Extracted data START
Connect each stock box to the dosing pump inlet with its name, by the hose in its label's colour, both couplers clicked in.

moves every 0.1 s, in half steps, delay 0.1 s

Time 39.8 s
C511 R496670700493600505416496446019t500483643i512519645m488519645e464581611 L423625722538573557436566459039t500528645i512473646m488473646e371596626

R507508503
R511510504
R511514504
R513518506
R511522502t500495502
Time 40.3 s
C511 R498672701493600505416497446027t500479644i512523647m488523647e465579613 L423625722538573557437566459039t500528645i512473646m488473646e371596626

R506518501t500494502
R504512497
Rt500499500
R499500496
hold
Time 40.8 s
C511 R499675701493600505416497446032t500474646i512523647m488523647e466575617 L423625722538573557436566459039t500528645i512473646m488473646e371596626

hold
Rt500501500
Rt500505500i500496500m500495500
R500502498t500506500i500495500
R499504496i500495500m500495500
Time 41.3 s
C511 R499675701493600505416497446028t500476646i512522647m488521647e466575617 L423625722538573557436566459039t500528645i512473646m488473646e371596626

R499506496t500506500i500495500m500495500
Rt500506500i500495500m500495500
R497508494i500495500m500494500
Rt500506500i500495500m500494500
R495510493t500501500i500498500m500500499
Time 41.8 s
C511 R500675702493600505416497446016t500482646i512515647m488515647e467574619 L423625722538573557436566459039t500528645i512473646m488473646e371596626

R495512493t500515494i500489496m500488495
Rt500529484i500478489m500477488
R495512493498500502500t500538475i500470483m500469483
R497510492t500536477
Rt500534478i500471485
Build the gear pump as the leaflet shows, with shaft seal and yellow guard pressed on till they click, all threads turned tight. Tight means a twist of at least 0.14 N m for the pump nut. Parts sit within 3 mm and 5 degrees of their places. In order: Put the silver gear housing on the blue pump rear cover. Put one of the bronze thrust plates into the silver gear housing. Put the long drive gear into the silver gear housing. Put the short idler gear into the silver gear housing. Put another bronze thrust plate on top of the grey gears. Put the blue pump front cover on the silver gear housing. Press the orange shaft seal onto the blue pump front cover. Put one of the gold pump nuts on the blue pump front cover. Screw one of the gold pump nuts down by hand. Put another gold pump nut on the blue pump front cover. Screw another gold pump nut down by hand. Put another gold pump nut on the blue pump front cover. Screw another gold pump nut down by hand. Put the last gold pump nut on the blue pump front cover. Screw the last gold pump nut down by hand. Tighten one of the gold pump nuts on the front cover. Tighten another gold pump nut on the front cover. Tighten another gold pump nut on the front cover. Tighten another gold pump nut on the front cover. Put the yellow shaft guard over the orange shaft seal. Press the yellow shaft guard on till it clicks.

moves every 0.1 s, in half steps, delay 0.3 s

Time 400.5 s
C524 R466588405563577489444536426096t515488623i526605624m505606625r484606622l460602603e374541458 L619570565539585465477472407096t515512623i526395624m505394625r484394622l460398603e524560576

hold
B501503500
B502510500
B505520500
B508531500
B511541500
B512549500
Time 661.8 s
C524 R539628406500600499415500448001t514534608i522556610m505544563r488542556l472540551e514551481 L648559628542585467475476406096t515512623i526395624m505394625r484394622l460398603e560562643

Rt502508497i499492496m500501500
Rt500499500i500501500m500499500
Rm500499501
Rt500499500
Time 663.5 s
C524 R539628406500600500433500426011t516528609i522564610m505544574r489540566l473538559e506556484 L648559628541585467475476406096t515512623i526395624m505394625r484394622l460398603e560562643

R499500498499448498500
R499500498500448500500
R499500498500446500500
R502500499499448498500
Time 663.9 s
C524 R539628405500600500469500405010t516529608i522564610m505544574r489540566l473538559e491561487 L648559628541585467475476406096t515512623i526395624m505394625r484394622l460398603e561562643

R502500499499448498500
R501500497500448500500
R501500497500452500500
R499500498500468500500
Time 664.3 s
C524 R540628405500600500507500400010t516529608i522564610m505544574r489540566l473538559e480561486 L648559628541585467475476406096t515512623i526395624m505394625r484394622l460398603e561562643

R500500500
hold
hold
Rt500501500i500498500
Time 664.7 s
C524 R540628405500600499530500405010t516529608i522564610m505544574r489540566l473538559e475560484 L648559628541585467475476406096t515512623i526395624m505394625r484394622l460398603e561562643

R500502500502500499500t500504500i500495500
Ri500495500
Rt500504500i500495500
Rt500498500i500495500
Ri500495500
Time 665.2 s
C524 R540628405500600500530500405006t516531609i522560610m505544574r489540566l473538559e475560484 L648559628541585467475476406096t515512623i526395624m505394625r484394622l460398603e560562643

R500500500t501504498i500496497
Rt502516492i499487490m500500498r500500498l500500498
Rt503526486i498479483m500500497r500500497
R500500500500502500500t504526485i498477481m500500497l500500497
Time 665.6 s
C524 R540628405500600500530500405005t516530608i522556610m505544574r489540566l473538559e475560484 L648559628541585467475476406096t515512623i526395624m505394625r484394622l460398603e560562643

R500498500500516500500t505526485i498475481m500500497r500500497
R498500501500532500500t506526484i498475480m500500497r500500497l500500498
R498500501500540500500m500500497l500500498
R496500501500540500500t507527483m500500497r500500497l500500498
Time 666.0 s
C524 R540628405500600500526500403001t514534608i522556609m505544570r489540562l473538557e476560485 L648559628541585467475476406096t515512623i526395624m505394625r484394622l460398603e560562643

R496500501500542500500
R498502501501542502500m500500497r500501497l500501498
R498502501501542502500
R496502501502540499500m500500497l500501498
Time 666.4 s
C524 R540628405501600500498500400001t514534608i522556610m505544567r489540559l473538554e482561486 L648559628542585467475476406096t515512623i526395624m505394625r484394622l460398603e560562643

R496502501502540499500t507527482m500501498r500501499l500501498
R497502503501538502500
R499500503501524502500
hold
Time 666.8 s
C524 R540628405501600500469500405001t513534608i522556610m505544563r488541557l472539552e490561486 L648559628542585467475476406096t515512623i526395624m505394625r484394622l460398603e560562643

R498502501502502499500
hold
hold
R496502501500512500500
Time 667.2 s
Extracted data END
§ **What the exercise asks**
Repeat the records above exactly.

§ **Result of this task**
Connect each stock box to the dosing pump inlet with its name, by the hose in its label's colour, both couplers clicked in.

moves every 0.1 s, in half steps, delay 0.1 s

Time 39.8 s
C511 R496670700493600505416496446019t500483643i512519645m488519645e464581611 L423625722538573557436566459039t500528645i512473646m488473646e371596626

R507508503
R511510504
R511514504
R513518506
R511522502t500495502
Time 40.3 s
C511 R498672701493600505416497446027t500479644i512523647m488523647e465579613 L423625722538573557437566459039t500528645i512473646m488473646e371596626

R506518501t500494502
R504512497
Rt500499500
R499500496
hold
Time 40.8 s
C511 R499675701493600505416497446032t500474646i512523647m488523647e466575617 L423625722538573557436566459039t500528645i512473646m488473646e371596626

hold
Rt500501500
Rt500505500i500496500m500495500
R500502498t500506500i500495500
R499504496i500495500m500495500
Time 41.3 s
C511 R499675701493600505416497446028t500476646i512522647m488521647e466575617 L423625722538573557436566459039t500528645i512473646m488473646e371596626

R499506496t500506500i500495500m500495500
Rt500506500i500495500m500495500
R497508494i500495500m500494500
Rt500506500i500495500m500494500
R495510493t500501500i500498500m500500499
Time 41.8 s
C511 R500675702493600505416497446016t500482646i512515647m488515647e467574619 L423625722538573557436566459039t500528645i512473646m488473646e371596626

R495512493t500515494i500489496m500488495
Rt500529484i500478489m500477488
R495512493498500502500t500538475i500470483m500469483
R497510492t500536477
Rt500534478i500471485
Build the gear pump as the leaflet shows, with shaft seal and yellow guard pressed on till they click, all threads turned tight. Tight means a twist of at least 0.14 N m for the pump nut. Parts sit within 3 mm and 5 degrees of their places. In order: Put the silver gear housing on the blue pump rear cover. Put one of the bronze thrust plates into the silver gear housing. Put the long drive gear into the silver gear housing. Put the short idler gear into the silver gear housing. Put another bronze thrust plate on top of the grey gears. Put the blue pump front cover on the silver gear housing. Press the orange shaft seal onto the blue pump front cover. Put one of the gold pump nuts on the blue pump front cover. Screw one of the gold pump nuts down by hand. Put another gold pump nut on the blue pump front cover. Screw another gold pump nut down by hand. Put another gold pump nut on the blue pump front cover. Screw another gold pump nut down by hand. Put the last gold pump nut on the blue pump front cover. Screw the last gold pump nut down by hand. Tighten one of the gold pump nuts on the front cover. Tighten another gold pump nut on the front cover. Tighten another gold pump nut on the front cover. Tighten another gold pump nut on the front cover. Put the yellow shaft guard over the orange shaft seal. Press the yellow shaft guard on till it clicks.

moves every 0.1 s, in half steps, delay 0.3 s

Time 400.5 s
C524 R466588405563577489444536426096t515488623i526605624m505606625r484606622l460602603e374541458 L619570565539585465477472407096t515512623i526395624m505394625r484394622l460398603e524560576

hold
B501503500
B502510500
B505520500
B508531500
B511541500
B512549500
Time 661.8 s
C524 R539628406500600499415500448001t514534608i522556610m505544563r488542556l472540551e514551481 L648559628542585467475476406096t515512623i526395624m505394625r484394622l460398603e560562643

Rt502508497i499492496m500501500
Rt500499500i500501500m500499500
Rm500499501
Rt500499500
Time 663.5 s
C524 R539628406500600500433500426011t516528609i522564610m505544574r489540566l473538559e506556484 L648559628541585467475476406096t515512623i526395624m505394625r484394622l460398603e560562643

R499500498499448498500
R499500498500448500500
R499500498500446500500
R502500499499448498500
Time 663.9 s
C524 R539628405500600500469500405010t516529608i522564610m505544574r489540566l473538559e491561487 L648559628541585467475476406096t515512623i526395624m505394625r484394622l460398603e561562643

R502500499499448498500
R501500497500448500500
R501500497500452500500
R499500498500468500500
Time 664.3 s
C524 R540628405500600500507500400010t516529608i522564610m505544574r489540566l473538559e480561486 L648559628541585467475476406096t515512623i526395624m505394625r484394622l460398603e561562643

R500500500
hold
hold
Rt500501500i500498500
Time 664.7 s
C524 R540628405500600499530500405010t516529608i522564610m505544574r489540566l473538559e475560484 L648559628541585467475476406096t515512623i526395624m505394625r484394622l460398603e561562643

R500502500502500499500t500504500i500495500
Ri500495500
Rt500504500i500495500
Rt500498500i500495500
Ri500495500
Time 665.2 s
C524 R540628405500600500530500405006t516531609i522560610m505544574r489540566l473538559e475560484 L648559628541585467475476406096t515512623i526395624m505394625r484394622l460398603e560562643

R500500500t501504498i500496497
Rt502516492i499487490m500500498r500500498l500500498
Rt503526486i498479483m500500497r500500497
R500500500500502500500t504526485i498477481m500500497l500500497
Time 665.6 s
C524 R540628405500600500530500405005t516530608i522556610m505544574r489540566l473538559e475560484 L648559628541585467475476406096t515512623i526395624m505394625r484394622l460398603e560562643

R500498500500516500500t505526485i498475481m500500497r500500497
R498500501500532500500t506526484i498475480m500500497r500500497l500500498
R498500501500540500500m500500497l500500498
R496500501500540500500t507527483m500500497r500500497l500500498
Time 666.0 s
C524 R540628405500600500526500403001t514534608i522556609m505544570r489540562l473538557e476560485 L648559628541585467475476406096t515512623i526395624m505394625r484394622l460398603e560562643

R496500501500542500500
R498502501501542502500m500500497r500501497l500501498
R498502501501542502500
R496502501502540499500m500500497l500501498
Time 666.4 s
C524 R540628405501600500498500400001t514534608i522556610m505544567r489540559l473538554e482561486 L648559628542585467475476406096t515512623i526395624m505394625r484394622l460398603e560562643

R496502501502540499500t507527482m500501498r500501499l500501498
R497502503501538502500
R499500503501524502500
hold
Time 666.8 s
C524 R540628405501600500469500405001t513534608i522556610m505544563r488541557l472539552e490561486 L648559628542585467475476406096t515512623i526395624m505394625r484394622l460398603e560562643

R498502501502502499500
hold
hold
R496502501500512500500
Time 667.2 s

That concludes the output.